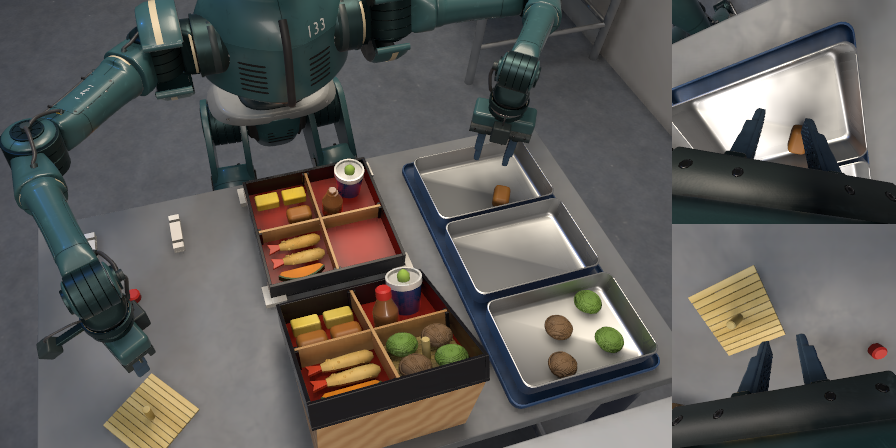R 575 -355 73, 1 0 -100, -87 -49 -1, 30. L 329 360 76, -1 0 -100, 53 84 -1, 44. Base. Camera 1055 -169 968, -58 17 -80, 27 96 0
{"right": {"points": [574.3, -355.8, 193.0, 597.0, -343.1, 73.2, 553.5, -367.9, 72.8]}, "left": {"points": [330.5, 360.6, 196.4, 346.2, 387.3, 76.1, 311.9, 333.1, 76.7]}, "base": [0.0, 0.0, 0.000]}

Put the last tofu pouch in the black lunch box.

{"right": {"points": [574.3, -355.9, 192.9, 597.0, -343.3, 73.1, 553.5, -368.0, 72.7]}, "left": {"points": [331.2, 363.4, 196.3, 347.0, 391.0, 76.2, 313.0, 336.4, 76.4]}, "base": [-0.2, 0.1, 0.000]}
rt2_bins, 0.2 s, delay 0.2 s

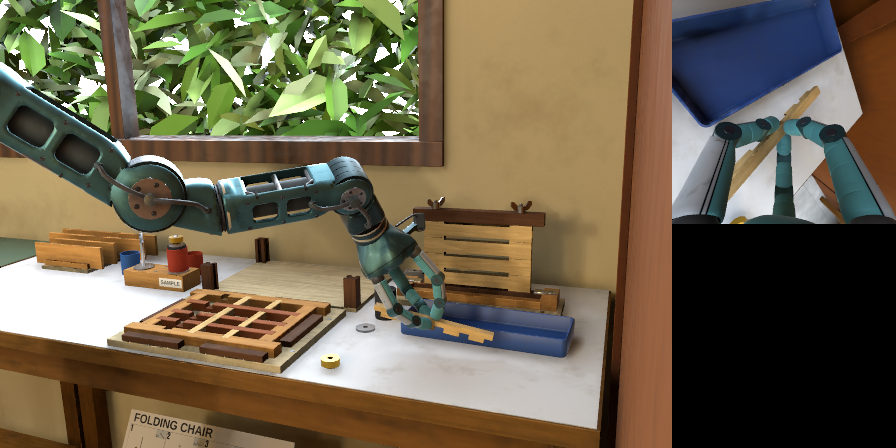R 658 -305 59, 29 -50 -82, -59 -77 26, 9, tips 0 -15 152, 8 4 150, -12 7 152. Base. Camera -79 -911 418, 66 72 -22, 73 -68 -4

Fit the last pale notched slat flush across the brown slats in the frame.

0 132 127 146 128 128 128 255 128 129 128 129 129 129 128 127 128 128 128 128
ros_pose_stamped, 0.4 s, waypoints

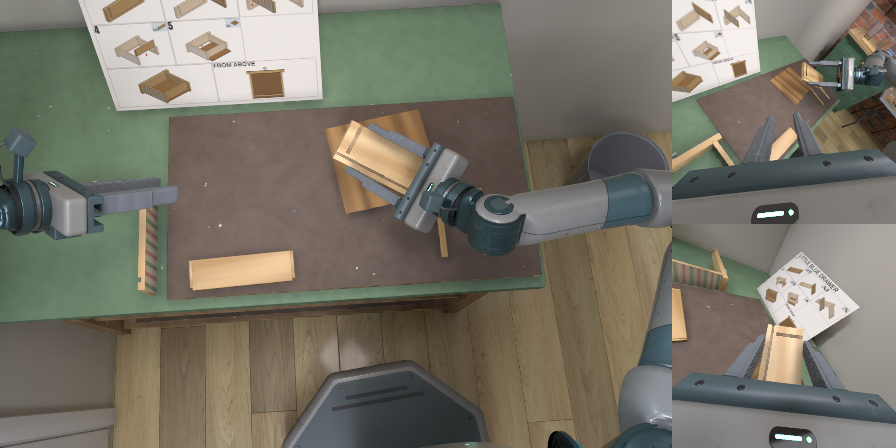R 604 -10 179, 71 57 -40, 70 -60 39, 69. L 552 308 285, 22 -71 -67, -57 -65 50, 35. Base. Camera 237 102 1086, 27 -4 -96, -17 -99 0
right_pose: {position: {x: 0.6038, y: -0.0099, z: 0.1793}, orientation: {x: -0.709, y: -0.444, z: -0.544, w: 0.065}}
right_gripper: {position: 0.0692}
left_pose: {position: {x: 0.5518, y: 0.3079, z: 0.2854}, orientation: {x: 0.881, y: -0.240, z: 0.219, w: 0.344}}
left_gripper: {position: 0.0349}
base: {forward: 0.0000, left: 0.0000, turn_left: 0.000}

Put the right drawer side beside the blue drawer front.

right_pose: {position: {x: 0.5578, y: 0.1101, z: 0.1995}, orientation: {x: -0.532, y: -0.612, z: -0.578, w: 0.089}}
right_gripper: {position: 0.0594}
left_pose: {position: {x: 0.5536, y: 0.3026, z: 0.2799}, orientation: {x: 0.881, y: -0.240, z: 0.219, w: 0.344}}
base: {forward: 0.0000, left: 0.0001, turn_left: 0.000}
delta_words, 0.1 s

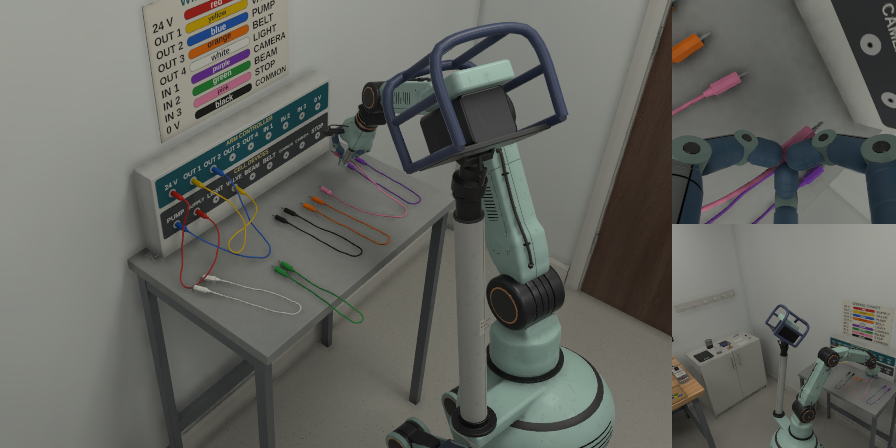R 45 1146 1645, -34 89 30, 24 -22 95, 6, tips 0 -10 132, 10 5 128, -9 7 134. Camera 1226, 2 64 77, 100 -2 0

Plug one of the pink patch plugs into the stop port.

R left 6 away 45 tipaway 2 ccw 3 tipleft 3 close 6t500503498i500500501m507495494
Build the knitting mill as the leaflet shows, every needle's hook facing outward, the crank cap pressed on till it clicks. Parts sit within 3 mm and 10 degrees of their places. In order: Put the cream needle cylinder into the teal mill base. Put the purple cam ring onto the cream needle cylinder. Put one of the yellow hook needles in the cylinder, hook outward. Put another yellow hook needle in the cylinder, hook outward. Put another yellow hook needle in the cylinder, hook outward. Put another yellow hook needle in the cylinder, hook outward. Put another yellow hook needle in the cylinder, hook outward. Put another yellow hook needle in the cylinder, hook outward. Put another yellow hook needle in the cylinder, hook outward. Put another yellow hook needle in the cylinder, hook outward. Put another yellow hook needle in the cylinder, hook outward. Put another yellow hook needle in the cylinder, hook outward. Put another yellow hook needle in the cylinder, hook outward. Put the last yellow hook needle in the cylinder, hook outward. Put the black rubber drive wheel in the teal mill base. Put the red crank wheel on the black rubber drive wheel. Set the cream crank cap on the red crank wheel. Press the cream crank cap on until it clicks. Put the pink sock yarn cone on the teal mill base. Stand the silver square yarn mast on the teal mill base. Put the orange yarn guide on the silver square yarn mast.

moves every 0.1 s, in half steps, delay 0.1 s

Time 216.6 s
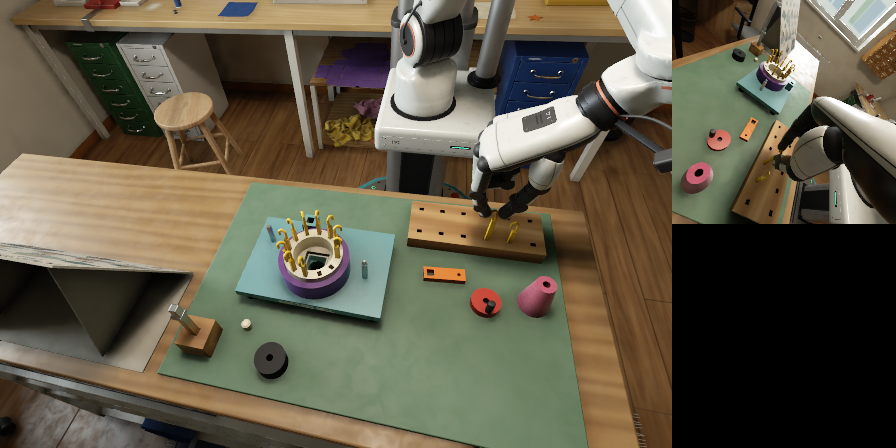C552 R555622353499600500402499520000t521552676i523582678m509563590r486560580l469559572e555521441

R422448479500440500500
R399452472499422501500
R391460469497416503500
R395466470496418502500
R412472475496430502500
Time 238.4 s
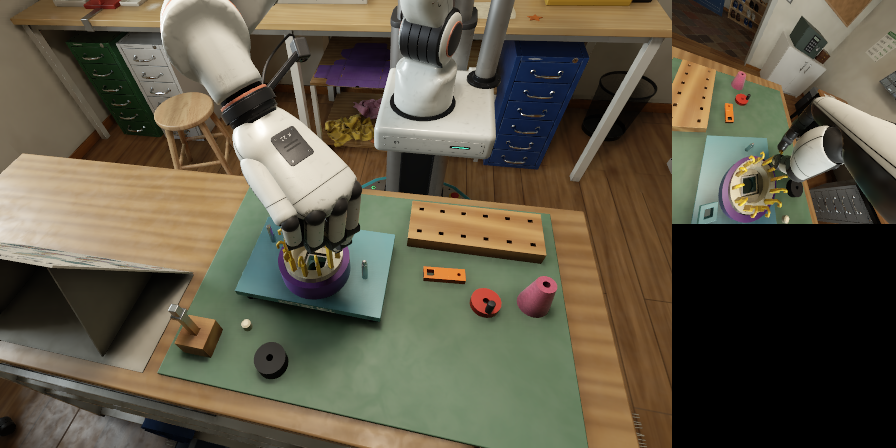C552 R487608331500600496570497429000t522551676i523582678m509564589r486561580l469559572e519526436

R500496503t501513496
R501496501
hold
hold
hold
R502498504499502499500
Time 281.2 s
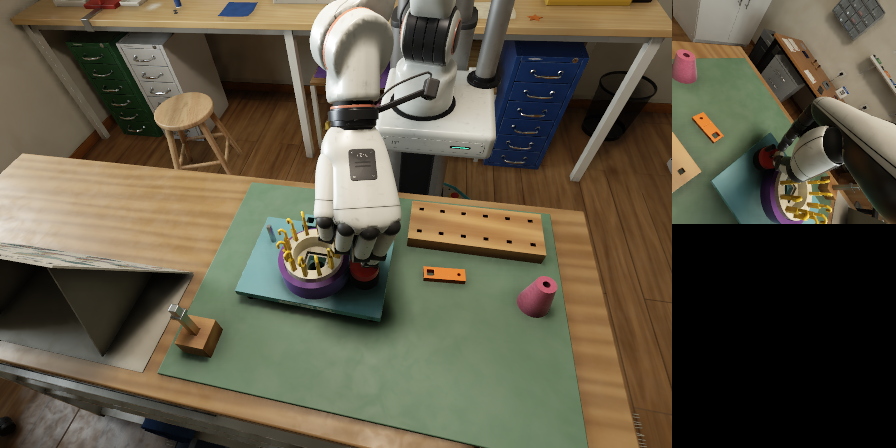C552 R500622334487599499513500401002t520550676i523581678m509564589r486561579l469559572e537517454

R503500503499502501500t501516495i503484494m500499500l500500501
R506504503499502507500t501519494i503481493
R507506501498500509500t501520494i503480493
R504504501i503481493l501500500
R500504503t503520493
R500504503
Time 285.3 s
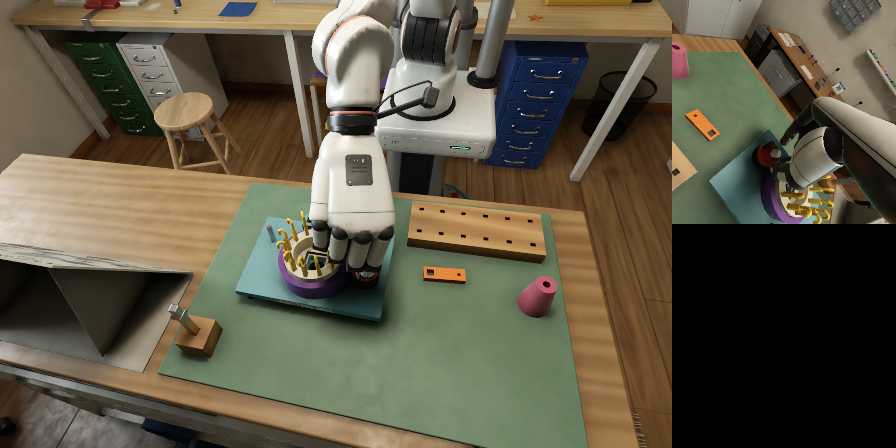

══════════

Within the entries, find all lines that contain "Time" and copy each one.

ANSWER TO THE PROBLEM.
Time 216.6 s
Time 238.4 s
Time 281.2 s
Time 285.3 s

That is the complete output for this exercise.